In 2016, she was called back to class the day after Trump’s election to meet with her parents and a lawyer and discuss next steps, such as whether to flee the country or go into hiding.
Since then, her situation has changed radically: Mahmud has just obtained permanent residence thanks to a relative, which means, in theory, that she is spared. She is even allowed to travel abroad and has visited Canada three times.
But on election night, she was struck by grief, thinking of the hundreds of thousands of other Dreamers who don’t have the security she found.
Driving home from work that evening, she heard about Trump’s first advance on the radio and tried not to cry while driving. She came home, opened several screens and crashed.
“I cried all night,” Mahmud said. “I couldn’t stop.”

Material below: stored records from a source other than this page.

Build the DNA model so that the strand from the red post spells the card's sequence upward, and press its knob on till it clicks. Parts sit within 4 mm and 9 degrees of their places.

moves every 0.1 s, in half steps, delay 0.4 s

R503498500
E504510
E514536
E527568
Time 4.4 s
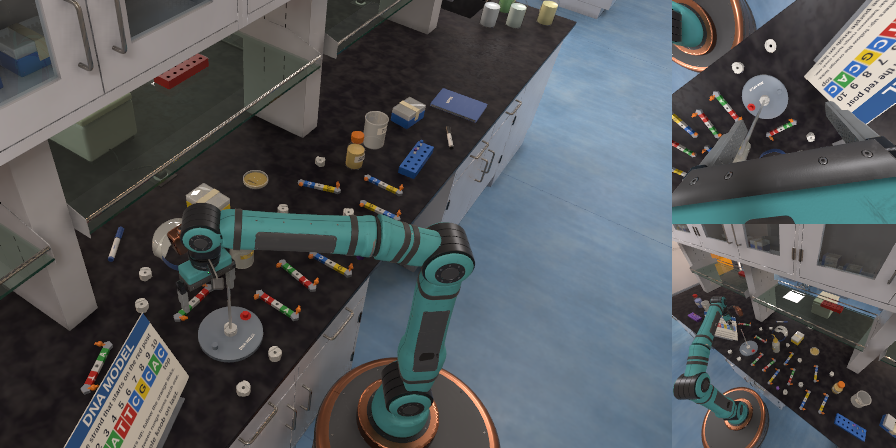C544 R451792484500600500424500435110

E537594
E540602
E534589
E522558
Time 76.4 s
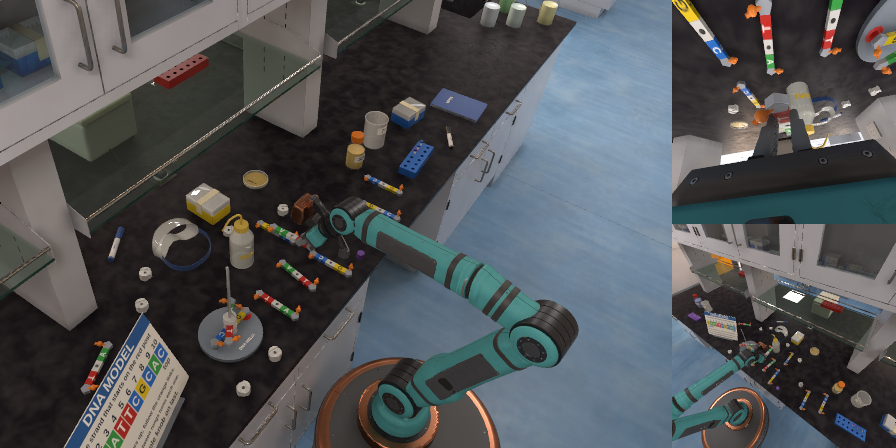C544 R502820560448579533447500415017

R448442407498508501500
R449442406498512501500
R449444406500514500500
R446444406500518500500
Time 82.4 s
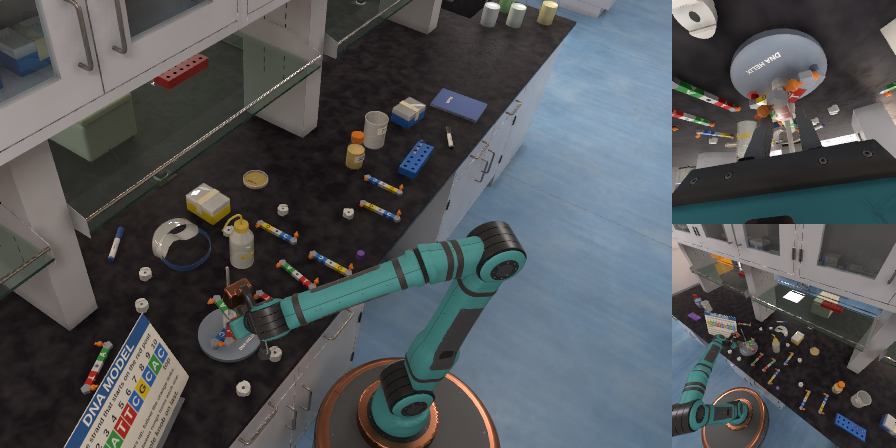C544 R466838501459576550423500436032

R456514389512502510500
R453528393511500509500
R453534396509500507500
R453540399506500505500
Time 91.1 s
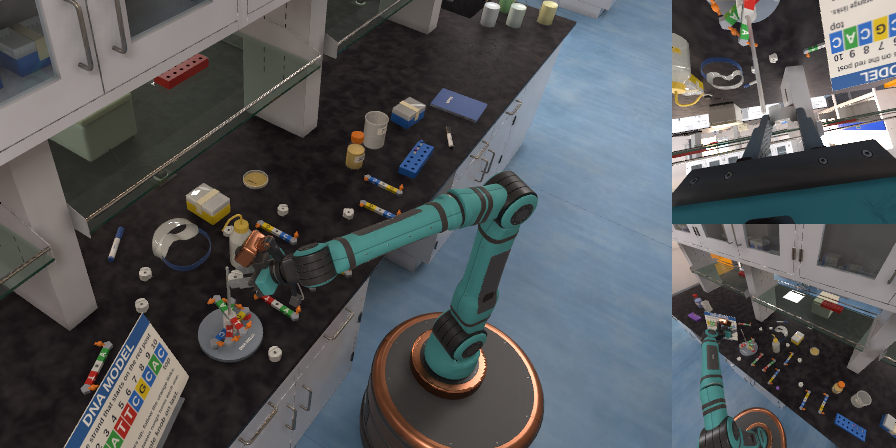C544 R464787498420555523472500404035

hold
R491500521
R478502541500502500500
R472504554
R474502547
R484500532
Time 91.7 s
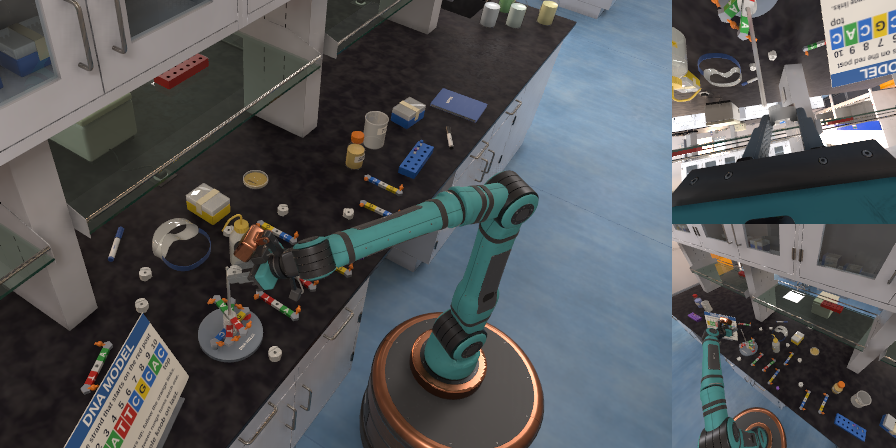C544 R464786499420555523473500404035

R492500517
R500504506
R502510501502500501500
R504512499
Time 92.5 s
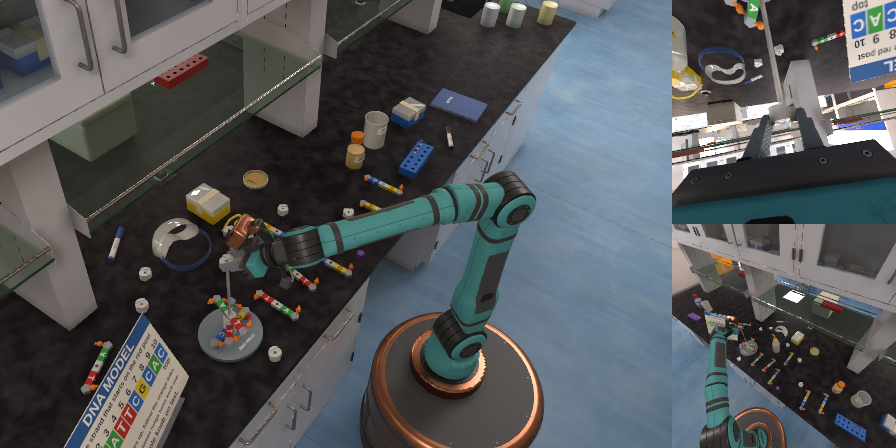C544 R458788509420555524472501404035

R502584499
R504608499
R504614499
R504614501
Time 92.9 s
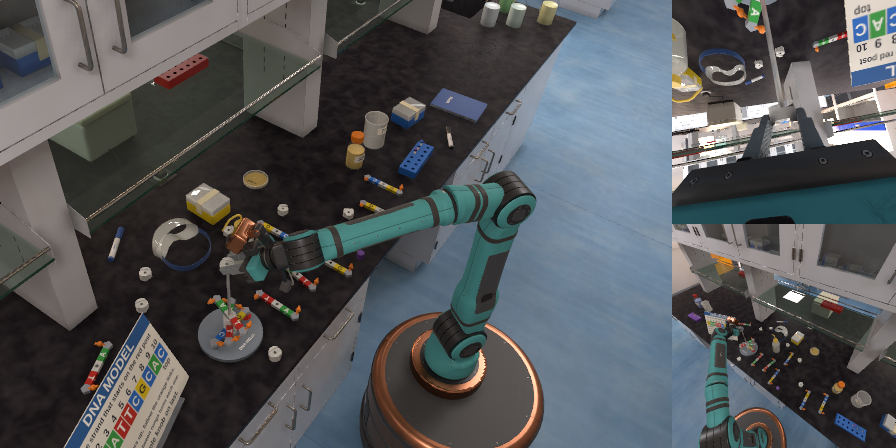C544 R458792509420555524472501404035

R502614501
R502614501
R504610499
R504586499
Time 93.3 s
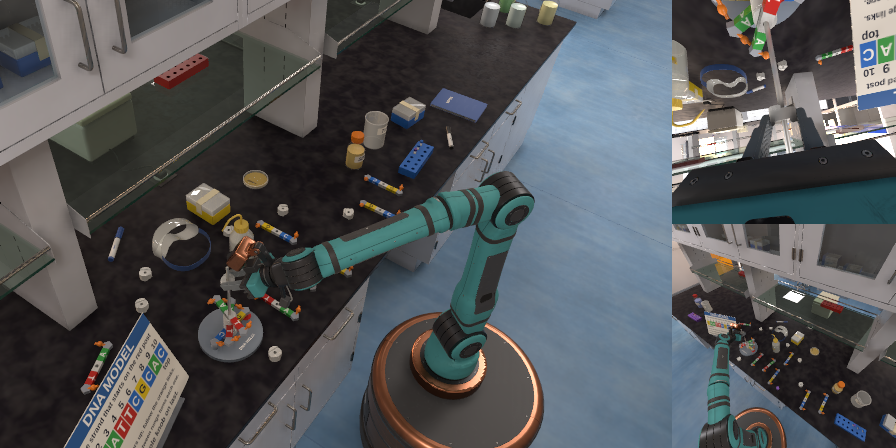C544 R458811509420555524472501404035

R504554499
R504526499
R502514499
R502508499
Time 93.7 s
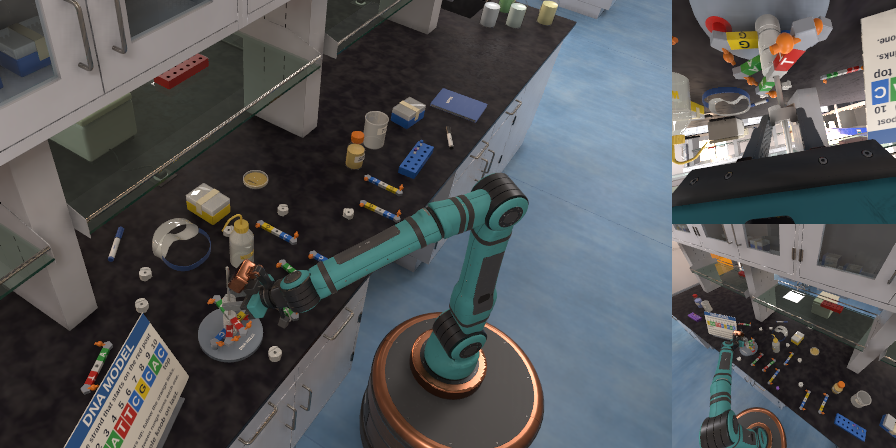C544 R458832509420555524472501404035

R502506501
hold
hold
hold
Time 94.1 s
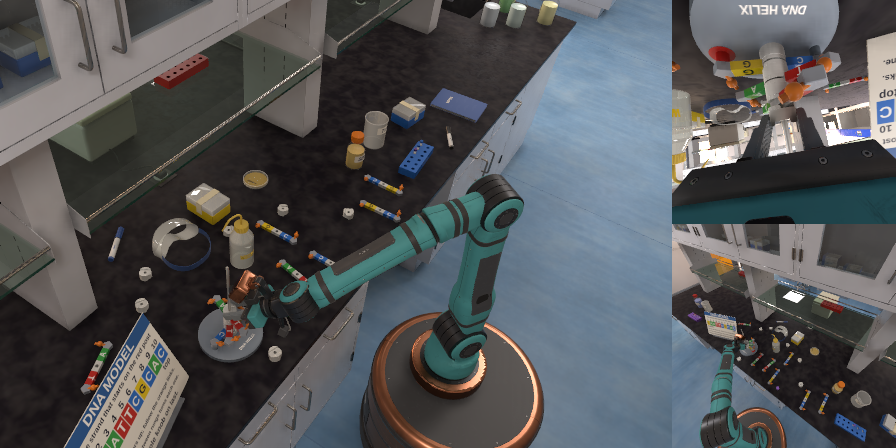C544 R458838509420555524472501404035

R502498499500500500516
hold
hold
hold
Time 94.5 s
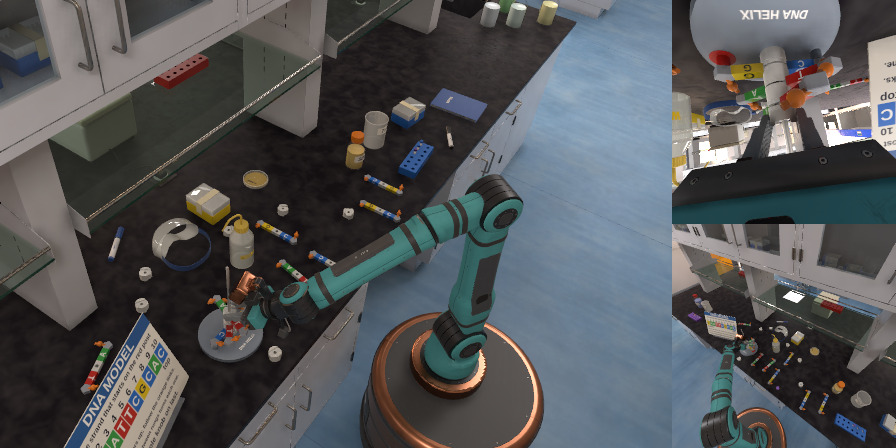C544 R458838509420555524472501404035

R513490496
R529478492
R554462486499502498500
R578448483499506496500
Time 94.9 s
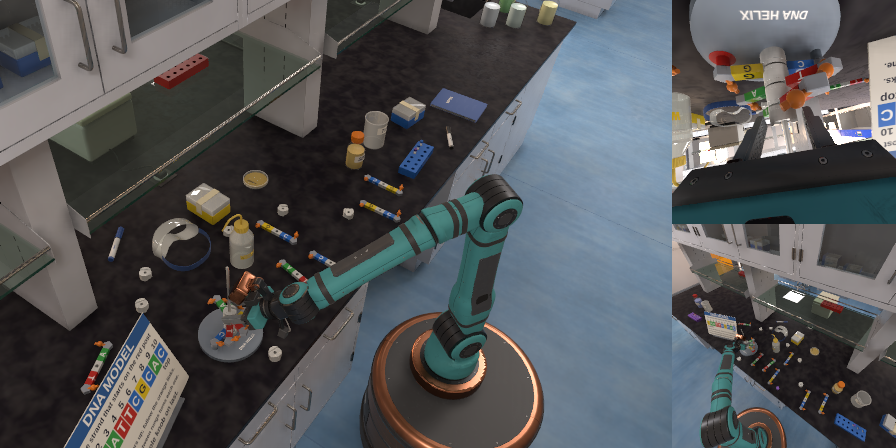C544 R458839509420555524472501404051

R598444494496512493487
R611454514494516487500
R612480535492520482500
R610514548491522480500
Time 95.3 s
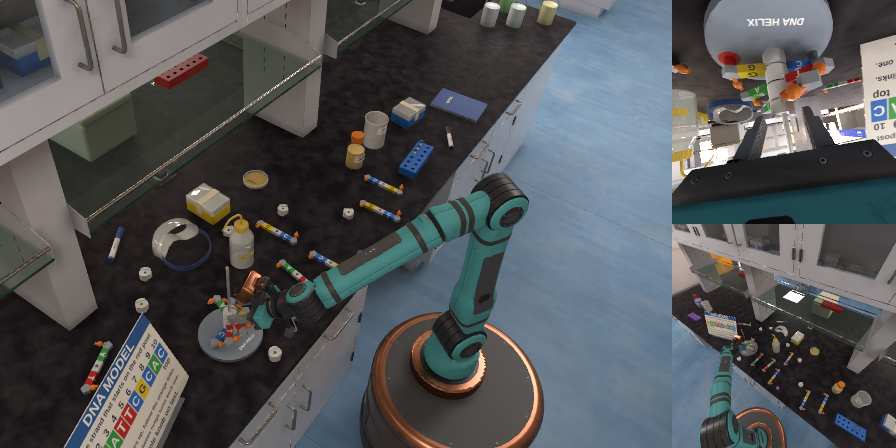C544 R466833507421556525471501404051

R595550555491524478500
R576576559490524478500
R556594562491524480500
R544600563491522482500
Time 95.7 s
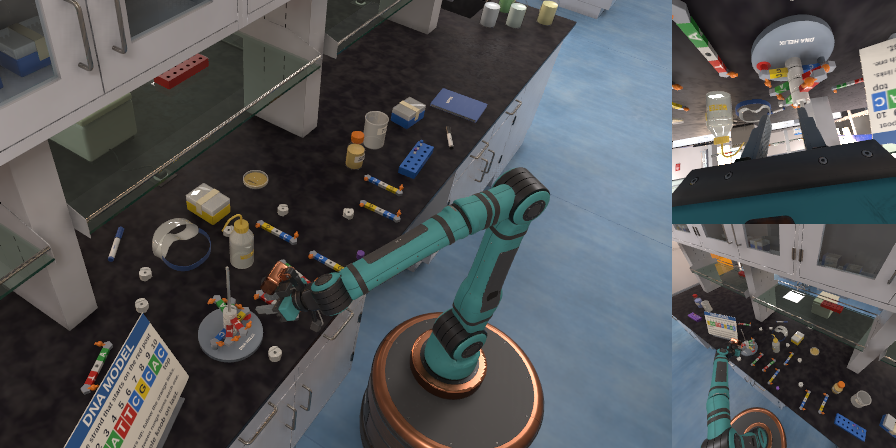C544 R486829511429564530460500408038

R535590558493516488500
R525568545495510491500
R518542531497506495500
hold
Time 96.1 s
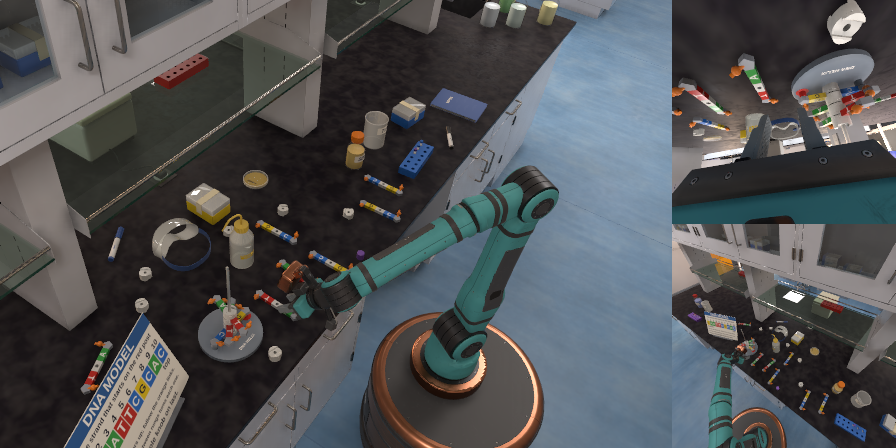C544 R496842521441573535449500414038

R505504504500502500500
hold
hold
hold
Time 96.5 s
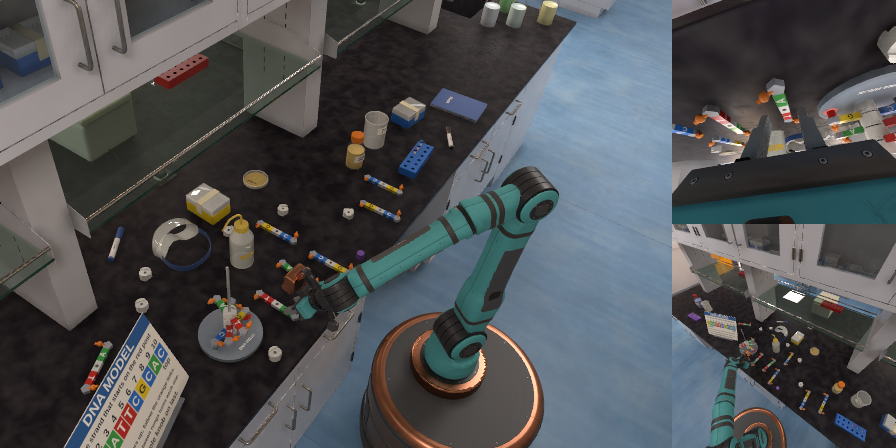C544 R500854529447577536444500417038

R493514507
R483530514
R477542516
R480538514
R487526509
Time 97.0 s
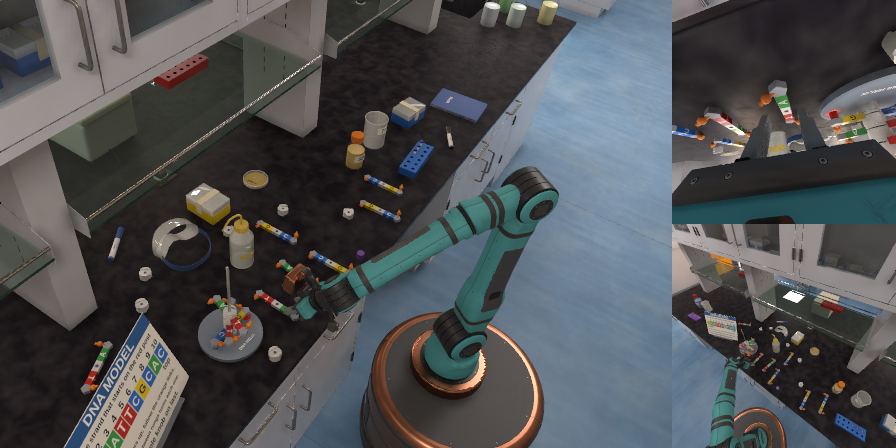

She compares it to survivor’s guilt.
Mahmud promised her friends in the DACA movement that she would continue to support them and protest alongside them.
She described texting a friend after the election: “I will be your human shield if I have to be,” Mahmud said, remembering the message.
But she recognizes that her own situation is not guaranteed. Trump and his team have I thought about undressing residence of certain people and challenging the US Constitution citizenship rules.
Being a human shield during a demonstration is also not without risk. A permanent resident could still be deported if found guilty of certain crimes.
For undocumented immigrants and their allies, the four years of fear begin when Trump takes the oath of office in Washington, D.C., Monday at noon ET.